Seulement, patatras – au final, rien ne fonctionne. Ayant visiblement une confiance assez limitée dans le script de Didier van Cauwelaert, Lautner en rajoute des caisses dans le côté artificiel de l’ensemble, ce qui, finalement, tend réellement à mettre une distance entre le spectateur et ce qui se passe à l’écran. Les influences les plus manifestes du film se tournent du côté de la comédie policière US, de Fletch aux trousses (1985) pour l’enquête policière en mode cool au Flic de Beverly Hills (1984), pour la décontraction naturelle du protagoniste principal – avec un clin d’œil évident à Un fauteuil pour deux (1983) en fin de métrage. L’idée d’ériger Éric Blanc en Eddie Murphy français était honorable et aurait parfaitement pu fonctionner, mais le côté décousu et jamais crédible de l’entreprise l’emporte ici sur toute autre considération. La force des films américains cités un peu plus haut étaient bel et bien de garder un pied dans le réel, malgré leur humour.

Le fait de développer un récit policier décousu et déconnecté de la réalité ne plombe pas le film en tant que tel ; en fait, L’invité surprise aurait tout à fait pu fonctionner sur ce principe, mais il aurait fallu à ce moment-là opter pour une intrigue totalement cartoonesque, et aller encore plus loin dans le côté délirant de l’entreprise.

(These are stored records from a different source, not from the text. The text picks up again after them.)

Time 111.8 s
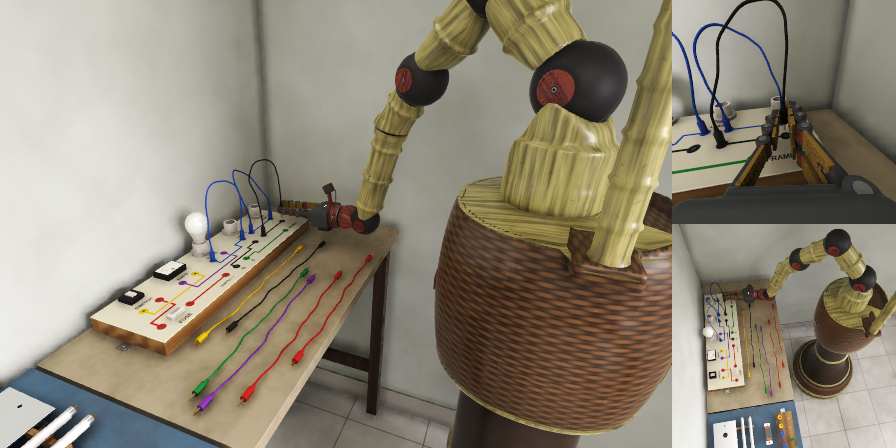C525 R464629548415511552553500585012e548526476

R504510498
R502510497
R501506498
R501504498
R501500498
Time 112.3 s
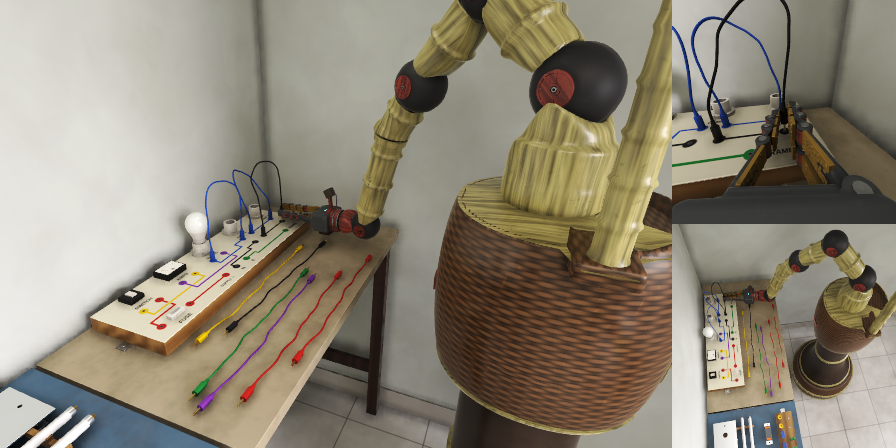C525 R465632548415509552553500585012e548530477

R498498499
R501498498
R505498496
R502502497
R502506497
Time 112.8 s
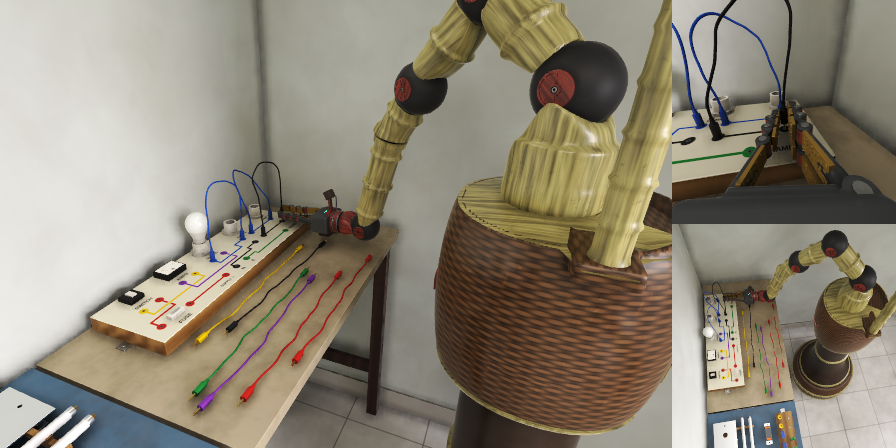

En l’état, le film de Lautner semble surtout avoir le cul entre deux chaises, et ne jamais réellement se décider dans quelle direction partir. C’est d’autant plus triste que Georges Lautner semble réellement s’ennuyer à filmer ses acteurs, livrant une réalisation désespérément plate une fois passé le prologue du film, vivant et très intéressant. Certaines séquences tirent donc tout de même leur épingle du jeu : le prologue sur l’émission de TV, la séquence avec Gérard Hernandez reprenant la bande sonore des Tontons Flingueurs, les scènes autour du trio composé par Jean Carmet, et

L’autre problème de taille de L’invité surprise réside dans une monumentale erreur de casting : en flic brutal mis au placard, Victor Lanoux semble en effet constamment à côté de son rôle. En tant que spectateur, on n’y croit pas un seul instant, et l’acteur ne semblait pas réellement y croire non plus, ne faisant aucun effort pour donner un peu de vie à son personnage. On aurait plus naturellement vu dans ce type de rôle des acteurs tels que Gérard Depardieu ou Gérard Lanvin ! Dommage, restent donc quelques séquences amusantes et la bonne humeur d’Éric Blanc, sympathique acteur noir ayant malheureusement disparu des écrans radars depuis quelques années maintenant.

 

 

Le Blu-ray

[4/5]

Disponible au sein de la vingt-quatrième vague de la collection Blu-ray Découverte éditée par Gaumont, L’invité surprise s’offre donc un joli lifting Haute Définition : une sortie très inattendue pour une totale découverte en mode fin des années 80. D’un point de vue strictement technique, l’image est de toute beauté, affichant un grain soigneusement préservé, des couleurs éclatantes et des contrastes fins et affirmés. De même, le master semble débarrassé de tous les dégâts infligés par le temps ; en deux mots, le master est de qualité, et le résultat est extrêmement satisfaisant. Côté son, la bande-son est proposée en DTS-HD Master Audio 2.0, mono d’origine. Les dialogues sont clairs et bien découpés, et l’insupportable morceau pop acidulé qui ouvre le film est parfaitement mis en avant.

Dans la section suppléments, en plus de la traditionnelle bande-annonce, on trouvera un très intéressant entretien avec Éric Blanc, qui évoque ses souvenirs de tournage avec la bonne humeur qu’on lui connaît (son rire est très communicatif). Il raconte de façon enthousiaste ses rapports avec Georges Lautner, mais s’avère plus réservé quant à ses relations avec Victor Lanoux, qui s’avérait très froid et difficile. Il se souvient également d’avoir rencontré alors un Michel Galabru très sérieux et concentré, très éloigné de l’image de trublion bon vivant qu’il renvoyait au cinéma.